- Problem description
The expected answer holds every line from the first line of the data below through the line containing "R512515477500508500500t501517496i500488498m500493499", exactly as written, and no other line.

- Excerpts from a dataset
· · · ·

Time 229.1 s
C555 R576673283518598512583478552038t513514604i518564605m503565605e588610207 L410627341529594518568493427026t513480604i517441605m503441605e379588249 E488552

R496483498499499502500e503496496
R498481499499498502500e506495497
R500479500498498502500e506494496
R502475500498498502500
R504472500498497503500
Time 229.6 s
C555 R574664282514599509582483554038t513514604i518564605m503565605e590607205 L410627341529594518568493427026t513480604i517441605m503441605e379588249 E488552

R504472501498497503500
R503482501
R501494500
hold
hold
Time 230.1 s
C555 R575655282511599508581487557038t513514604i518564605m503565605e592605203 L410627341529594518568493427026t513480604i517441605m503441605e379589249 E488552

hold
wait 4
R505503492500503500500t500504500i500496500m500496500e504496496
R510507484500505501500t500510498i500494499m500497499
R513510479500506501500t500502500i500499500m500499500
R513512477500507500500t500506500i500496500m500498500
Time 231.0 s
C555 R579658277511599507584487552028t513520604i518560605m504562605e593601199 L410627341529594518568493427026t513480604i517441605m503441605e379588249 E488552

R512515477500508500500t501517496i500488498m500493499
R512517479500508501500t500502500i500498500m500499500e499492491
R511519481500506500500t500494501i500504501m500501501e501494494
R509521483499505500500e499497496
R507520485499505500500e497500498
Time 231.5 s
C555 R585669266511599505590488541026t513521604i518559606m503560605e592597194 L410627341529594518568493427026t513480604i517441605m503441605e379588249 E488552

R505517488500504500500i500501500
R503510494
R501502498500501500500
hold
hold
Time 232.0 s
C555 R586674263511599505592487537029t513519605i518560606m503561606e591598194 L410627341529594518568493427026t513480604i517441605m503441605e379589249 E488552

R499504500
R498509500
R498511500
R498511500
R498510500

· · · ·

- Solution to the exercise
Time 229.1 s
C555 R576673283518598512583478552038t513514604i518564605m503565605e588610207 L410627341529594518568493427026t513480604i517441605m503441605e379588249 E488552

R496483498499499502500e503496496
R498481499499498502500e506495497
R500479500498498502500e506494496
R502475500498498502500
R504472500498497503500
Time 229.6 s
C555 R574664282514599509582483554038t513514604i518564605m503565605e590607205 L410627341529594518568493427026t513480604i517441605m503441605e379588249 E488552

R504472501498497503500
R503482501
R501494500
hold
hold
Time 230.1 s
C555 R575655282511599508581487557038t513514604i518564605m503565605e592605203 L410627341529594518568493427026t513480604i517441605m503441605e379589249 E488552

hold
wait 4
R505503492500503500500t500504500i500496500m500496500e504496496
R510507484500505501500t500510498i500494499m500497499
R513510479500506501500t500502500i500499500m500499500
R513512477500507500500t500506500i500496500m500498500
Time 231.0 s
C555 R579658277511599507584487552028t513520604i518560605m504562605e593601199 L410627341529594518568493427026t513480604i517441605m503441605e379588249 E488552

R512515477500508500500t501517496i500488498m500493499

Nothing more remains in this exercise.